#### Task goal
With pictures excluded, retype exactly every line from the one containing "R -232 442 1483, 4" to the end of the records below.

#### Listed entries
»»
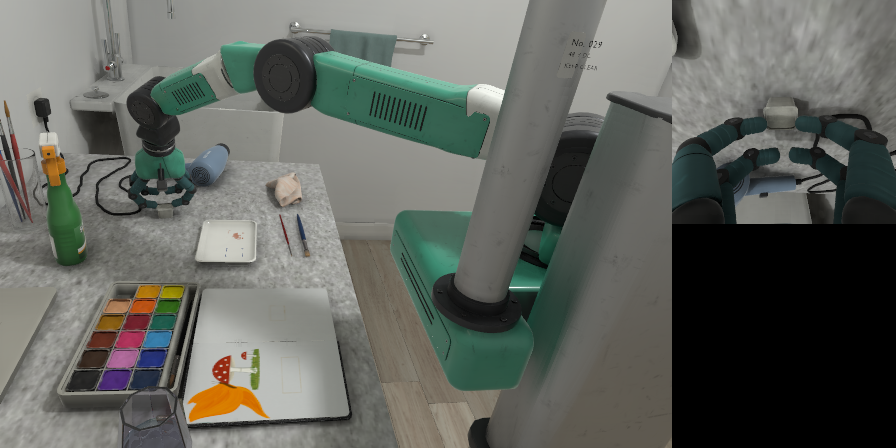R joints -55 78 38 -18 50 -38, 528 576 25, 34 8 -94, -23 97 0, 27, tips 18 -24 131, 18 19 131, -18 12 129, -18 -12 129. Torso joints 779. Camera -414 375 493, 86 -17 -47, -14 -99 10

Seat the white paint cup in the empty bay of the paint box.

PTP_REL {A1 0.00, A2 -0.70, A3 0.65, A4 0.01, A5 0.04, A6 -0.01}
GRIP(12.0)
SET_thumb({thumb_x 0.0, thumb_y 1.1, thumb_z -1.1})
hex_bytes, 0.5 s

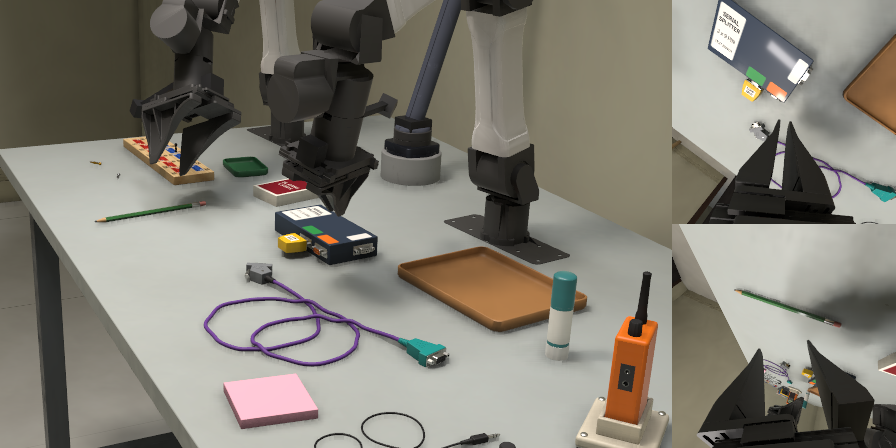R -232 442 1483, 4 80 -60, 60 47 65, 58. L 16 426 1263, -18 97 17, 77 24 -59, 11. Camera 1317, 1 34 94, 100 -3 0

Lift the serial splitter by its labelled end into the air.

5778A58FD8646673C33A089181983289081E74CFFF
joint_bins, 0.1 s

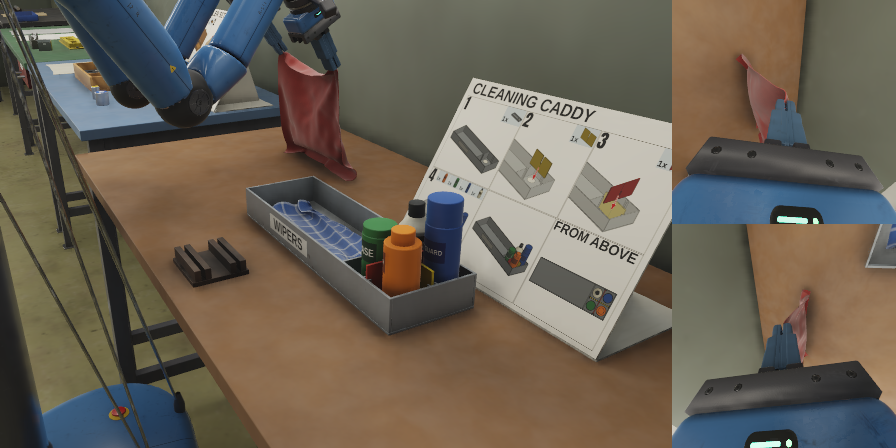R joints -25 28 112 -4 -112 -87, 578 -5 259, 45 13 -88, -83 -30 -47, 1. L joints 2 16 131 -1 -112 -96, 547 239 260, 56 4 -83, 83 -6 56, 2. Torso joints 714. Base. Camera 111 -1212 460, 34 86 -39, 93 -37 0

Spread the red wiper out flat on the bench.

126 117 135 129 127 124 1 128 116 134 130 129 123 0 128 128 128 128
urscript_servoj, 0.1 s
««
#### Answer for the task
R -232 442 1483, 4 80 -60, 60 47 65, 58. L 16 426 1263, -18 97 17, 77 24 -59, 11. Camera 1317, 1 34 94, 100 -3 0

Lift the serial splitter by its labelled end into the air.

5778A58FD8646673C33A089181983289081E74CFFF
joint_bins, 0.1 s

R joints -25 28 112 -4 -112 -87, 578 -5 259, 45 13 -88, -83 -30 -47, 1. L joints 2 16 131 -1 -112 -96, 547 239 260, 56 4 -83, 83 -6 56, 2. Torso joints 714. Base. Camera 111 -1212 460, 34 86 -39, 93 -37 0

Spread the red wiper out flat on the bench.

126 117 135 129 127 124 1 128 116 134 130 129 123 0 128 128 128 128
urscript_servoj, 0.1 s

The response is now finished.